En revanche, il y a suffisamment peu de films sur des figures historiques détestées pour que cela se remarque. « Vice » est l’un de ces films, alors si vous faites partie des quelques francophones ayant entendu parler de Cheney et que, on ne sait jamais, l’admirez pour ses choix politiques, je peux sans trop m’avancer, vous dire que ce film n’est pas fait pour vous. Si par contre vous admirez l’homme dans sa montée au pouvoir et dans sa manière de ne reculer devant rien pour atteindre ses objectifs (mais alors devant vraiment rien), ce film va probablement vous intéresser.

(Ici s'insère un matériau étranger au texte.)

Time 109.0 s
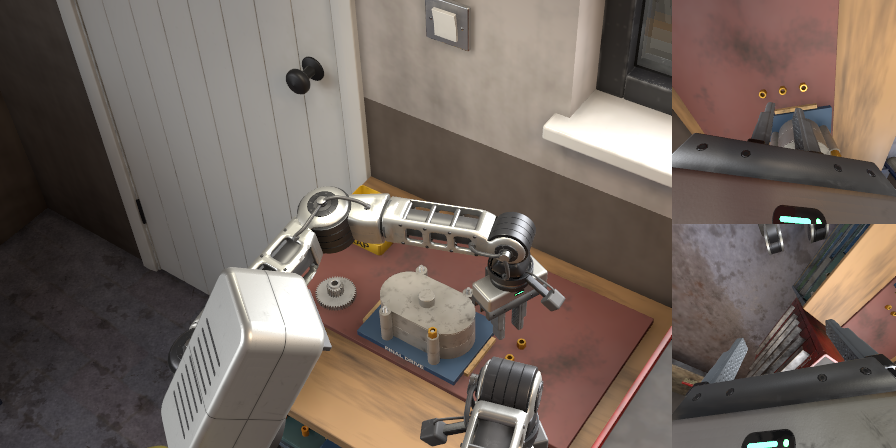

Après un commencement un peu chaotique et beaucoup d’informations qui peuvent éventuellement sembler être un peu trop pour nos pauvres cerveaux de profanes non-initiés au système politique et juridique américain, « Vice » a une réalisation étonnante qui a beaucoup divisé les critiques et le public. Mais avant de décrire plus en détails le mode narratif du film, il s’impose de dresser un mini portrait de l’homme au centre de ce film : Dick Cheney, après des années à la Maison Blanche à remplir diverses tâches, devint, de 2001 à 2009, le vice-président du président George W. Bush. Pour être un peu plus précis, Cheney était aux premières loges lors de divers conflits liées à la politique étrangère comme la guerre en Afghanistan, l’invasion en Irak, et plus généralement le début de la sempiternelle guerre contre le terrorisme dans laquelle l’administration Bush se lança suite aux événements du 11 septembre 2001. La façon avec laquelle Cheney devint un des hommes politiques les plus influents de son époque sans réellement se faire remarquer est absolument fascinante et terrifiante à la fois.

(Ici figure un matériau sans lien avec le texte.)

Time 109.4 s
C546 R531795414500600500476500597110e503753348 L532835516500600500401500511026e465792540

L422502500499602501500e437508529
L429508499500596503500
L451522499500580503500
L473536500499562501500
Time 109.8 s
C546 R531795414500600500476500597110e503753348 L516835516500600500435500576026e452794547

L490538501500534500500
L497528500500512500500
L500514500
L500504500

Côté casting, le talent de Christian Bale n’est plus à prouver, mais il n’a de cesse de nous étonner et son rôle dans « Vice » n’est qu’un des très nombreux exemples du dévouement de l’acteur. Du moins au plus extrême, voilà ce que Bale a fait pour se fondre dans la peau du 46ème vice-président des États-Unis : se raser la tête, se décolorer les sourcils, faire des exercices spéciaux pour épaissir son cou et prendre plus de 20 kilos. Et le résultat est plus que troublant, on est très loin de Batman, « American Psycho » et, le plus choquant de tous, « The Machinist ». Au-delà de ces considérations physiques, Bale incarne Cheney avec un naturel déconcertant, qui nous fait parfois oublier que l’on regarde un film. Sam Rockwell (« La Ligne Verte », « Three Billboards Outside Ebbing, Missouri ») incarne Bush, et nous montre encore une fois qu’il fait partie de ces acteurs discrets dont le talent rehausse des rôles secondaires mais à qui on ne fait pas plus attention que cela, jusqu’à ce qu’il soit récompensé par un Oscar un beau jour après une carrière de 30 ans (en l’occurrence pour son rôle dans « Three Billboards Outside Ebbing, Missouri »). Amy Adams (« Il était une fois », « The Fighter », « Premier Contact »), interprétant Lynne Cheney, est tout aussi remarquable que les deux hommes avec qui elle partage l’affiche et vient s’ajouter à eux pour la 91ème édition des Oscars avec une nomination. Steve Carell, un habitué des films de McKay, délivre une performance drôle et intense, faisant preuve encore une fois de toute sa versatilité.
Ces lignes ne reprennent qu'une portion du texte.